For the second part, instead of adding up P(1) + P(2) + ... + P(5) for at least one green. It is better to get P(no green balls) and subtract that from 1.

Answer 5

So, 30 "non-greens" in 60.

Answer 6

So, 1 - 30C5/60C5

Answer 7

\[1-P(\text{0 are green})=1-(\frac{30}{60}\frac{29}{60}\frac{28}{60}\frac{27}{60}\frac{26}{60}))\]

Answer 8

Assuming balls are not replaced

Answer 9

@henpen , that's not right because that formula numerator on the right-side term is going to give you permutations instead of the combinations that you want.

Answer 10

I think you're overcomplicating.

Answer 11

Sorry- I made an \[1-(\frac{30}{60}\frac{29}{59}\frac{28}{58}\frac{27}{57}\frac{26}{56})\]error earlier

Answer 12

Formula is clear and in its most simplified form and given already.
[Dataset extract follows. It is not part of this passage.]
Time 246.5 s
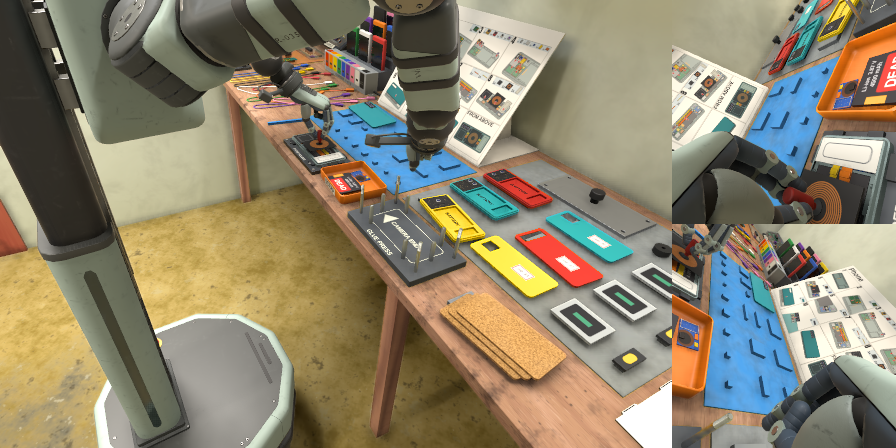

You can't get simpler than what I already gave: So, 1 - 30C5/60C5

Answer 13

I am answering b, by the way

Answer 14

Yes, so am I, but you are not answering anywhere near correctly.

Answer 15

Why evoke combinatorics? There is only 1 way for there not to be at least 1 green.

Answer 16

That is, GGGGG

Answer 17

\[P(\text{at least 1 green})=1-P(G,G,G,G,G)\]Do you agree with this?

Answer 18

%15 percent will Blue.

Answer 19

@henpen ,Your corrected formula will work and can be derived from what I already gave. If there were a denominator of 5! for both numerator and denominator, then they are the same. Now that you corrected your formula, you are on the right track. Same answer. The reason I put the answer in that form is because that is how the soultion is classically represented and is the most straightforward logically-speaking.

Answer 20

I'm sorry for the error earlier. It just seemed silly to haul in nCr notation where intuition suffices.

Answer 21

Not, silly. Logical. For those not familiar with the mathematical theory, it is good to reinforce the theory, again, your formula is derivable from mine. It is the same, so no quibbling is necessary here.

And the numerical answer for part #2 is then approx. 0.9739

Answer 22

thxxx guys

Answer 23

yw!